SOUTH Africa last week experienced electricity load shedding. Fortunately, it was of short duration, so the effect was less damaging than in 2008. Moreover, there are now protocols with major industrial producers to cut back electricity usage in peak emergencies. This pre-empted the need for general power cuts and protected households from destructive outages.
Nonetheless, Eskom’s inability to provide seamless power supply is a timely warning that the government and parastatals are unable to meet the economy’s infrastructure needs even at a time of very slow growth. Lack of electricity is not the cause of this slow growth. But if economic growth accelerates any time soon, it will immediately be choked off by the pressure placed on our overstretched infrastructure. We need to revisit the way our indispensable backbone infrastructure can be strengthened to eliminate this constriction on future growth.
After the 2008 crisis, Eskom outlined three essentials to meeting South Africa’s future electricity needs. The first was to reduce demand by 10%. This has been assisted by the roll-out of solar water geysers and low energy light bulbs. However, it is thanks mainly to swingeing price hikes that users have cut their electricity consumption to the targeted levels.
Most important of all has been slow economic growth. This has saved Eskom because it has not come close to realising the other legs of its strategy — increasing its own generation capacity and buying electricity from "co-producers". Without the slow pace of economic growth, demand would have exceeded Eskom’s capacity and load shedding would today be commonplace.
The delays and overspending on Eskom’s new large coal power stations, Medupi and Kusile, are well known. According to Eskom’s 2008 strategy, Medupi should have come on stream last year. It may now only start generating next year. The Ingula pumped storage facility was also supposed to start generating last year, but it faces further delays after this month’s accident.
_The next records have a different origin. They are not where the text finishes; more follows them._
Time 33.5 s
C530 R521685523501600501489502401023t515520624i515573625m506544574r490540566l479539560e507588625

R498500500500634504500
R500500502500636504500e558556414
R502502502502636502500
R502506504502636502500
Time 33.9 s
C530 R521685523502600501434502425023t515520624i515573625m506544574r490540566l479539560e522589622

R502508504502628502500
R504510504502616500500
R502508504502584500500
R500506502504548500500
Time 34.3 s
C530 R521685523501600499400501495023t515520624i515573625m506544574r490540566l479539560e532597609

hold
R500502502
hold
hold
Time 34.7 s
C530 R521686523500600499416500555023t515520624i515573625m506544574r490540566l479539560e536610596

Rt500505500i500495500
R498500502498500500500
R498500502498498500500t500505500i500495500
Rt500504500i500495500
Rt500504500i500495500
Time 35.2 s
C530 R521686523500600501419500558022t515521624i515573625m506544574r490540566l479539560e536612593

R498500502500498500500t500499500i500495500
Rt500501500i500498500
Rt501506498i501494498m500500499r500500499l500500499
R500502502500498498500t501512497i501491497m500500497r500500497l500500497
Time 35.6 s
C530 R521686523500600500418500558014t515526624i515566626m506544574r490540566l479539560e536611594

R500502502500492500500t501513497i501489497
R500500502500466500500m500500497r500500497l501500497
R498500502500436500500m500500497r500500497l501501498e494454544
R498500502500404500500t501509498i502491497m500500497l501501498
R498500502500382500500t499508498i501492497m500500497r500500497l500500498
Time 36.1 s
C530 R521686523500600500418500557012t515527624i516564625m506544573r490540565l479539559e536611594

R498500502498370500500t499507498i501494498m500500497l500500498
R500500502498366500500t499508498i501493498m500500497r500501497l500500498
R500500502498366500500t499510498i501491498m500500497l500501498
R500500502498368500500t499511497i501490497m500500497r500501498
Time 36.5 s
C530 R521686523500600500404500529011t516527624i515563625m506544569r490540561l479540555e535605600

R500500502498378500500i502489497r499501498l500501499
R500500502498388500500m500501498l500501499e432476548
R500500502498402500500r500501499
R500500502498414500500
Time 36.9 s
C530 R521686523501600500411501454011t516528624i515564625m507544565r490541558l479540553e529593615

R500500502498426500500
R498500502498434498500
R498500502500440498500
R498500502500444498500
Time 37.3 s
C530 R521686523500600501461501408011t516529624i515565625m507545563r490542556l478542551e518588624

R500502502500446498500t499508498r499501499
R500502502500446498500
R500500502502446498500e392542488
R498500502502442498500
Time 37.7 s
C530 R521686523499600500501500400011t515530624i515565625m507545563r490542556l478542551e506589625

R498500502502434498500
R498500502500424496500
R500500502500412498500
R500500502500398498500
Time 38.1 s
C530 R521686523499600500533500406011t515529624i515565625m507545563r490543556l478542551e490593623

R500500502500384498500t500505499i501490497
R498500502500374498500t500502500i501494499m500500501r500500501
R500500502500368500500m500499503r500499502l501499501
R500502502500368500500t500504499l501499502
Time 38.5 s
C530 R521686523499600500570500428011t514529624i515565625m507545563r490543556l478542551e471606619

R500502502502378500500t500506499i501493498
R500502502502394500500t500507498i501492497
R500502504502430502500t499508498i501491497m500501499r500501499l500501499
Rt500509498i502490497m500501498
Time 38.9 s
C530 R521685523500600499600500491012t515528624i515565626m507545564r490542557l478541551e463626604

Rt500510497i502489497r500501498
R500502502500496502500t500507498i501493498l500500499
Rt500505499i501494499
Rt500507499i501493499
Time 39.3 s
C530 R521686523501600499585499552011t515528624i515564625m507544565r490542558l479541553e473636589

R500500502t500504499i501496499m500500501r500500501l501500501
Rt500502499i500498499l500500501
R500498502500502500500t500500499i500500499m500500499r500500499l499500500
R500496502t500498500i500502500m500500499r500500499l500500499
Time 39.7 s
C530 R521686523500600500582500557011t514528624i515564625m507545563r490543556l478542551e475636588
The 2008 strategy also envisaged that nearly 10% of Eskom’s electricity would by now be purchased from private producers. But repeated delays by Eskom in signing purchase contracts and by the regulator in awarding licences have meant that private generation has been seriously retarded.
As a result, Eskom has been forced to run its ageing generators at full capacity to meet demand. Eventually, essential maintenance work squeezed its reserve margin to critical levels. Last week’s outages were triggered by problems at one generator, forcing cutbacks by Eskom to major consumers across South Africa.
These problems at Eskom are just one example of the economic consequences of the much wider delays and cost overruns in public infrastructure provision throughout the public sector. There are two possible paths forward. The first is to persist with the government’s insistence that all infrastructure investment be done by the state and its institutions — with delays and cost overruns.
The alternative is for the government to extend its embrace of public-private partnerships (PPPs) from the present paltry levels. The government plans to make use of PPPs in barely 3% of its infrastructure spending to 2016. This needs to increase.
The first reason is simply that of time. Private provision can come onstream so much faster. In contrast to the endless delays at Eskom, Finance Minister Pravin Gordhan noted in the recent medium-term budget policy statement that the first 75MW solar plant in the Northern Cape was connected to the Eskom grid three months ahead of schedule and that two wind farms in the Eastern Cape will be connected by May. A further 47 such projects will be completed between next year and 2016 — although of restricted scale, this is construction at a pace public institutions could never match.
Then there is cost. Government infrastructure projects consistently overrun their budgets. The bill for Medupi, for example, originally estimated at R56bn, is now forecast by the Treasury to be R98bn. This overspending will be recovered from future user charges forever. If private projects exceed budget, this means reduced profits for their shareholders, not increased prices for consumers.
And finally, where is the funding to come from? The Treasury lists "mega projects currently under consideration" amounting to R3.6-trillion over the next 10 years. This excludes a possible further R1-trillion on nuclear power stations. The government cannot possibly borrow funds on this scale. It would mean quadrupling the present value of public sector debt.
The increased use of PPPs in infrastructure construction and funding need not reduce the role of the state in the oversight, control and pricing of actual services. Eskom, for example, could retain its monopoly of electricity distribution while relying on an increasing share of private generators. PPPs can also be structured so that ownership of the infrastructure reverts to the government after a defined period.
The insistence that the state do everything when it comes to infrastructure provision must change. South Africa cannot afford such short-sighted ideological obstinacy.
By Prof Gavin Keeton
• Keeton is with the economics department at Rhodes University.